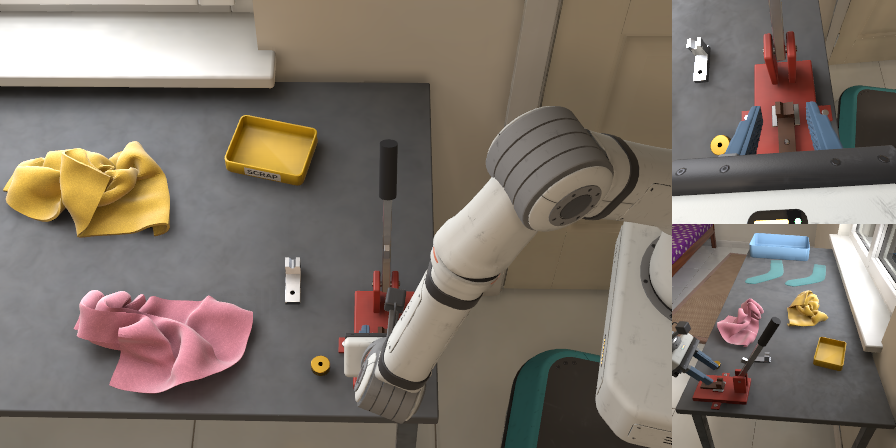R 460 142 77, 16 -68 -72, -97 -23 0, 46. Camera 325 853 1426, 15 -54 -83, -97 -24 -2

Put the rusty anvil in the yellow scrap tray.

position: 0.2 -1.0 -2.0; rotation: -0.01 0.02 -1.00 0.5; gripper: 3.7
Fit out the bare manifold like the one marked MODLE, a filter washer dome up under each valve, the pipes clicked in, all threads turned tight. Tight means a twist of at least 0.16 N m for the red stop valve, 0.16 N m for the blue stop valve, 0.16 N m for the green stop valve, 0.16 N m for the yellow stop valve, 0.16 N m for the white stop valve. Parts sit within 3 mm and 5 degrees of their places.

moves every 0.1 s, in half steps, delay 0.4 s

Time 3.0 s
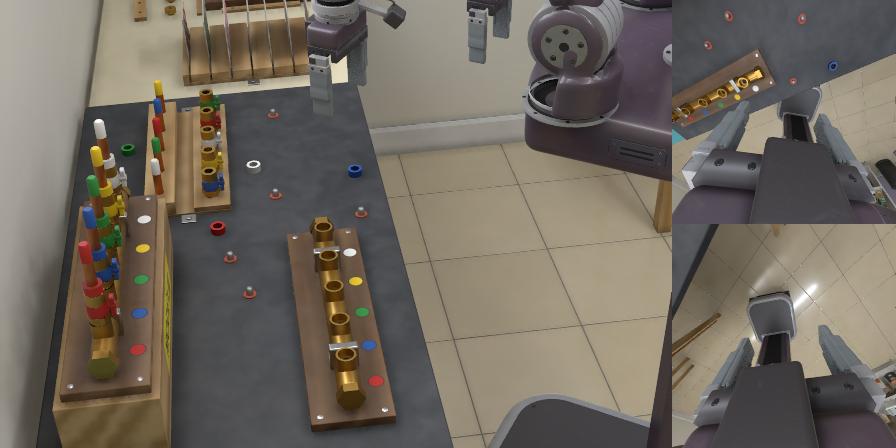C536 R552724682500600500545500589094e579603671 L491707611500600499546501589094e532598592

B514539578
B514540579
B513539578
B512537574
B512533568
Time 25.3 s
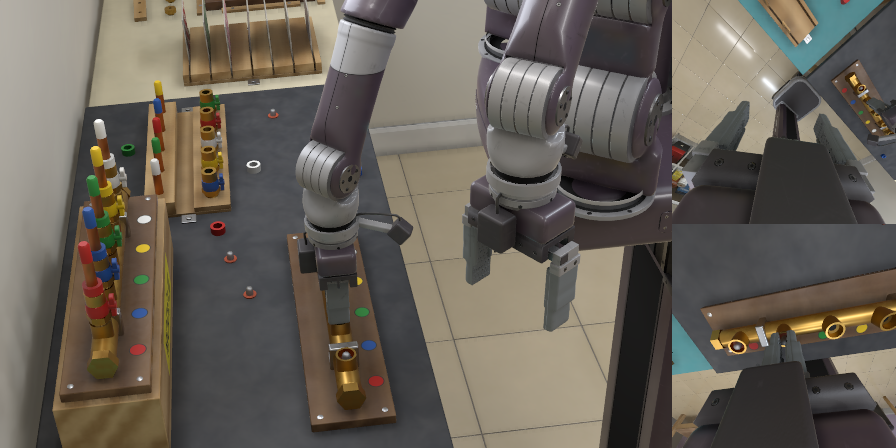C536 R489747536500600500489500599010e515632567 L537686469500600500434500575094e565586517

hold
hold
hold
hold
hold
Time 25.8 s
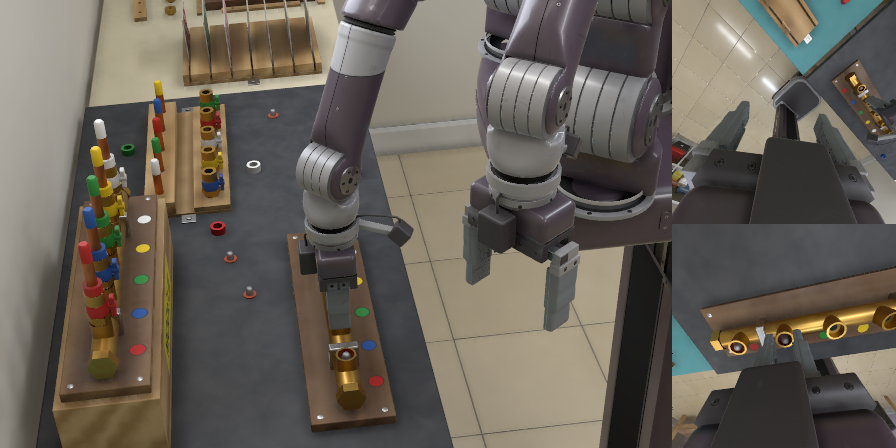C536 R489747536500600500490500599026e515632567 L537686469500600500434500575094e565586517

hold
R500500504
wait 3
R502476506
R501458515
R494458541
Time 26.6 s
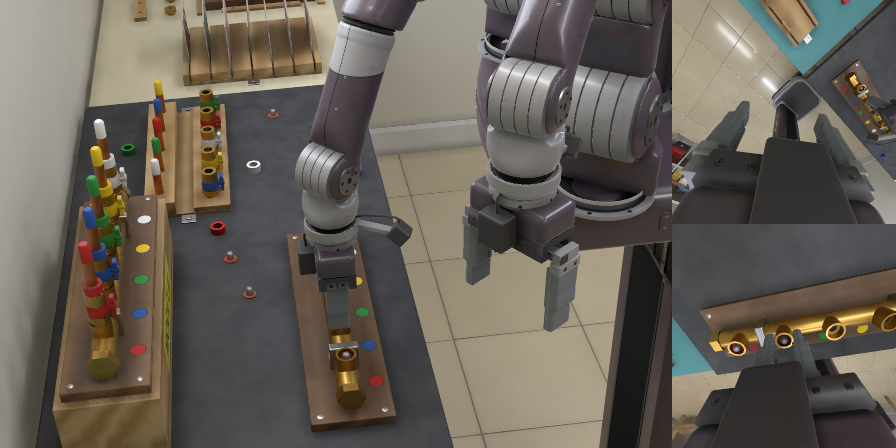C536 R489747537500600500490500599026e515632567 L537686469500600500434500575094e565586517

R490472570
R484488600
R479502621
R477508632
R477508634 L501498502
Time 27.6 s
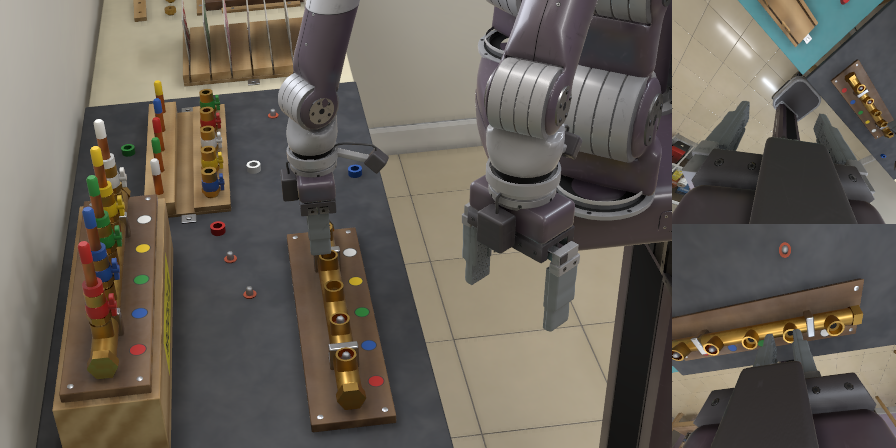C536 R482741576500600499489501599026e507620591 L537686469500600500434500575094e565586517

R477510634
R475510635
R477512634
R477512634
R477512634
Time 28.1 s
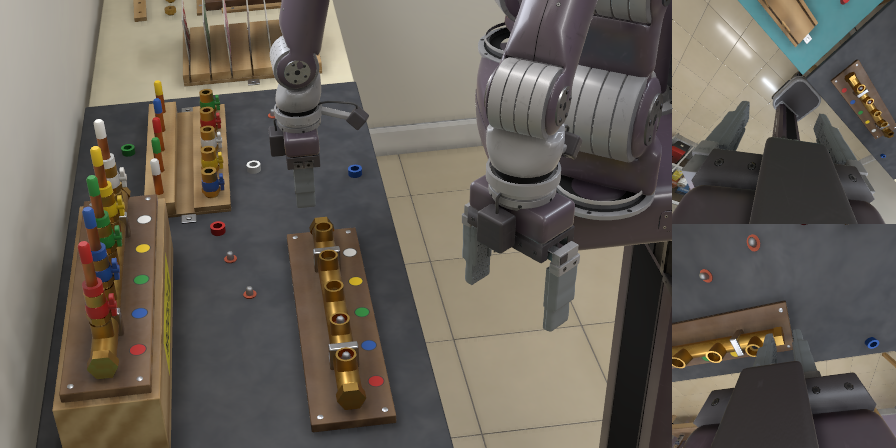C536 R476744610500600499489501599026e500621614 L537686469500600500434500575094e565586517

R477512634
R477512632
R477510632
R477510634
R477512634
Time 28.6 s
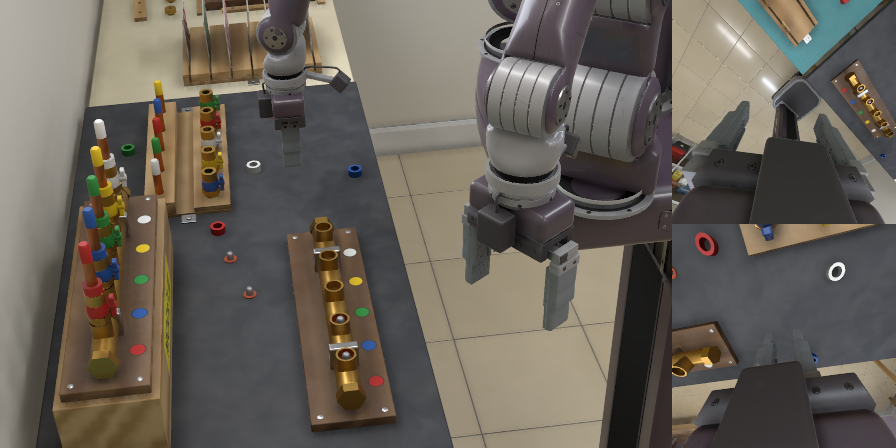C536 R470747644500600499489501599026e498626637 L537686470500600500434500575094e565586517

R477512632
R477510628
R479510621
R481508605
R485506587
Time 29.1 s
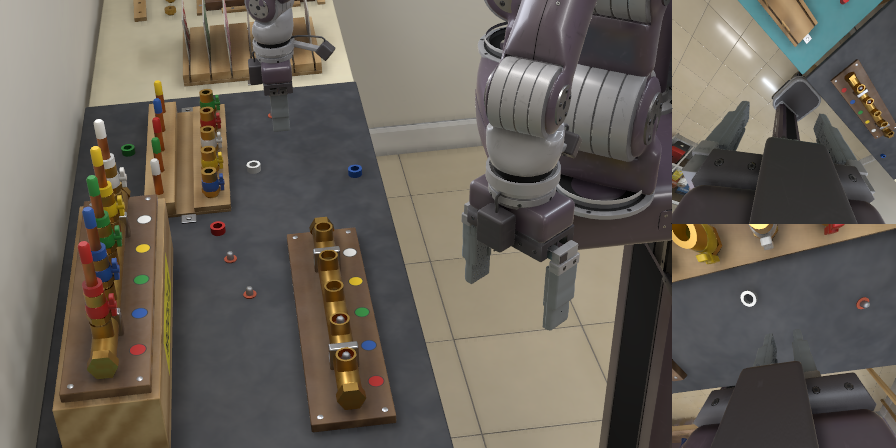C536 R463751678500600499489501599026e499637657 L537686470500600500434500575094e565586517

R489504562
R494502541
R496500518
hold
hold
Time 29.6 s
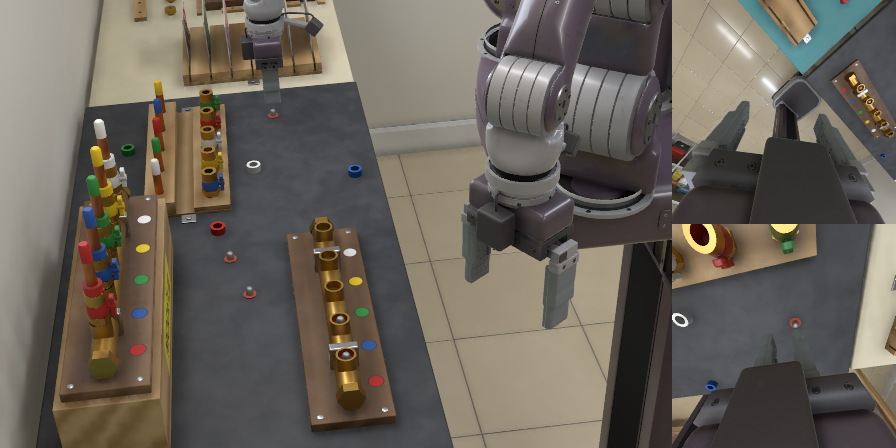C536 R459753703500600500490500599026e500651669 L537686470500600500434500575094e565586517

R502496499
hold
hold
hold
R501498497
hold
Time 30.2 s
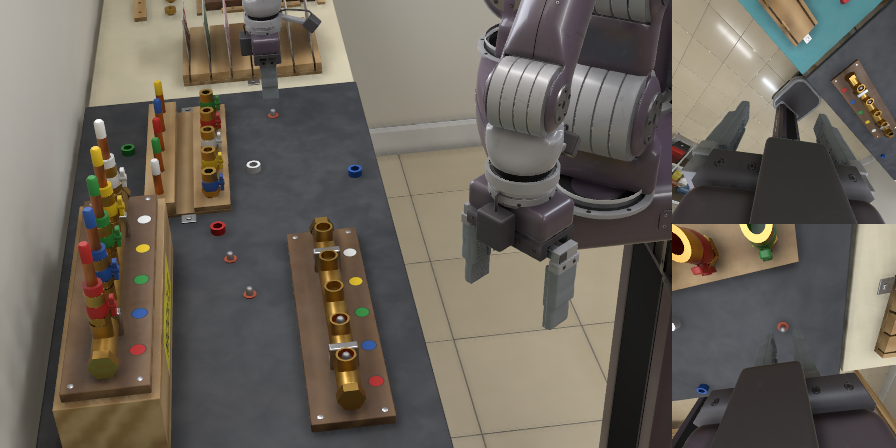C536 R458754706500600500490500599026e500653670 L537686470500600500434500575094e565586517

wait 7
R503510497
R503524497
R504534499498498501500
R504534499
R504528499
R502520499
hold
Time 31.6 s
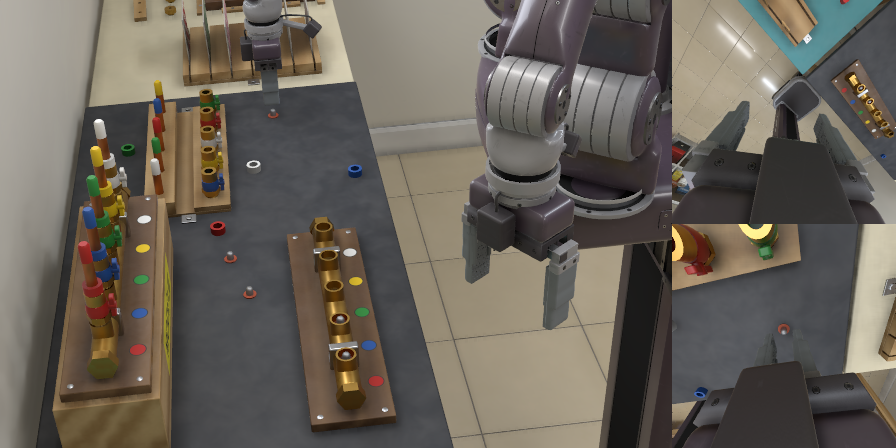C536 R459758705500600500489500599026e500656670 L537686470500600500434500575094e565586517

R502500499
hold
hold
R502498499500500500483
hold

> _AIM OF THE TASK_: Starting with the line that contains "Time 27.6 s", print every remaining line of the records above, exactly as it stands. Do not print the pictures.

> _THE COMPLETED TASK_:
Time 27.6 s
C536 R482741576500600499489501599026e507620591 L537686469500600500434500575094e565586517

R477510634
R475510635
R477512634
R477512634
R477512634
Time 28.1 s
C536 R476744610500600499489501599026e500621614 L537686469500600500434500575094e565586517

R477512634
R477512632
R477510632
R477510634
R477512634
Time 28.6 s
C536 R470747644500600499489501599026e498626637 L537686470500600500434500575094e565586517

R477512632
R477510628
R479510621
R481508605
R485506587
Time 29.1 s
C536 R463751678500600499489501599026e499637657 L537686470500600500434500575094e565586517

R489504562
R494502541
R496500518
hold
hold
Time 29.6 s
C536 R459753703500600500490500599026e500651669 L537686470500600500434500575094e565586517

R502496499
hold
hold
hold
R501498497
hold
Time 30.2 s
C536 R458754706500600500490500599026e500653670 L537686470500600500434500575094e565586517

wait 7
R503510497
R503524497
R504534499498498501500
R504534499
R504528499
R502520499
hold
Time 31.6 s
C536 R459758705500600500489500599026e500656670 L537686470500600500434500575094e565586517

R502500499
hold
hold
R502498499500500500483
hold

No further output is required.